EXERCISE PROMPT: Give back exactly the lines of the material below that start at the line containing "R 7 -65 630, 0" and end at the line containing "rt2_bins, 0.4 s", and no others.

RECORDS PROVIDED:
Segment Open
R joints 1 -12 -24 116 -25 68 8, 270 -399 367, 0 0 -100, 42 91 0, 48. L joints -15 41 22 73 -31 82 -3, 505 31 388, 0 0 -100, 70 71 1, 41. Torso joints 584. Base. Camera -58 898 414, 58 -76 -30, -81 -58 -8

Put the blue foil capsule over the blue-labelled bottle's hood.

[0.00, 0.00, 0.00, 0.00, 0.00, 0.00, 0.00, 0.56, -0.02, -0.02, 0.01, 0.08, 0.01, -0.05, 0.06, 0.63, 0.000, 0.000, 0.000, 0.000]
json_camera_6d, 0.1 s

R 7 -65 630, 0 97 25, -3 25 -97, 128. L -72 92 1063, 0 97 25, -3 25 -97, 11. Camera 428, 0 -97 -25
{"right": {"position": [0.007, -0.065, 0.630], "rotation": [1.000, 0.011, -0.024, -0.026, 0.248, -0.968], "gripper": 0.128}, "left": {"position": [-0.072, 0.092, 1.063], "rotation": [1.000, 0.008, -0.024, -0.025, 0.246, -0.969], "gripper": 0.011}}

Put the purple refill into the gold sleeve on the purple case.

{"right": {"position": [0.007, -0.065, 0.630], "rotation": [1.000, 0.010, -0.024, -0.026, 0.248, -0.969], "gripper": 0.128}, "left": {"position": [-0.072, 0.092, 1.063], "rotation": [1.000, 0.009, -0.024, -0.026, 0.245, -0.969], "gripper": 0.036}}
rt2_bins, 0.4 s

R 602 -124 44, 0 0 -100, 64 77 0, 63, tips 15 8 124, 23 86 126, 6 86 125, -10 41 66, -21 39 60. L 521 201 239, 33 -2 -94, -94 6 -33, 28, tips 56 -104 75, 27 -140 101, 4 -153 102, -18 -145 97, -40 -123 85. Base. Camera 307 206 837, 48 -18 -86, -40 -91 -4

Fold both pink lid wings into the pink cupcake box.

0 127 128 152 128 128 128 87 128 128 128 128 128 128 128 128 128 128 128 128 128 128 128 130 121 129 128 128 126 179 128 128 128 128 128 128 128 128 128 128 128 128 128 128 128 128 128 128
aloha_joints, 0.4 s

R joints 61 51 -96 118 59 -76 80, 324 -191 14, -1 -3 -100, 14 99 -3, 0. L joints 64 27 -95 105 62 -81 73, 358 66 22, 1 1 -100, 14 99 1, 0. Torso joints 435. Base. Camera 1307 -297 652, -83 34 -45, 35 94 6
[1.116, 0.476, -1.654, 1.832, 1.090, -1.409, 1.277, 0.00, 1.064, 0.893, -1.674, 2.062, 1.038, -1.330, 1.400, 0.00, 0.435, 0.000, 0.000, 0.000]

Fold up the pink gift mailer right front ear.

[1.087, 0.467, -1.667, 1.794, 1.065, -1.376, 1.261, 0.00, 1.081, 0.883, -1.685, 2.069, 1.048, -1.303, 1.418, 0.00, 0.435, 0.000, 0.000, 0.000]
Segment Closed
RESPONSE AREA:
R 7 -65 630, 0 97 25, -3 25 -97, 128. L -72 92 1063, 0 97 25, -3 25 -97, 11. Camera 428, 0 -97 -25
{"right": {"position": [0.007, -0.065, 0.630], "rotation": [1.000, 0.011, -0.024, -0.026, 0.248, -0.968], "gripper": 0.128}, "left": {"position": [-0.072, 0.092, 1.063], "rotation": [1.000, 0.008, -0.024, -0.025, 0.246, -0.969], "gripper": 0.011}}

Put the purple refill into the gold sleeve on the purple case.

{"right": {"position": [0.007, -0.065, 0.630], "rotation": [1.000, 0.010, -0.024, -0.026, 0.248, -0.969], "gripper": 0.128}, "left": {"position": [-0.072, 0.092, 1.063], "rotation": [1.000, 0.009, -0.024, -0.026, 0.245, -0.969], "gripper": 0.036}}
rt2_bins, 0.4 s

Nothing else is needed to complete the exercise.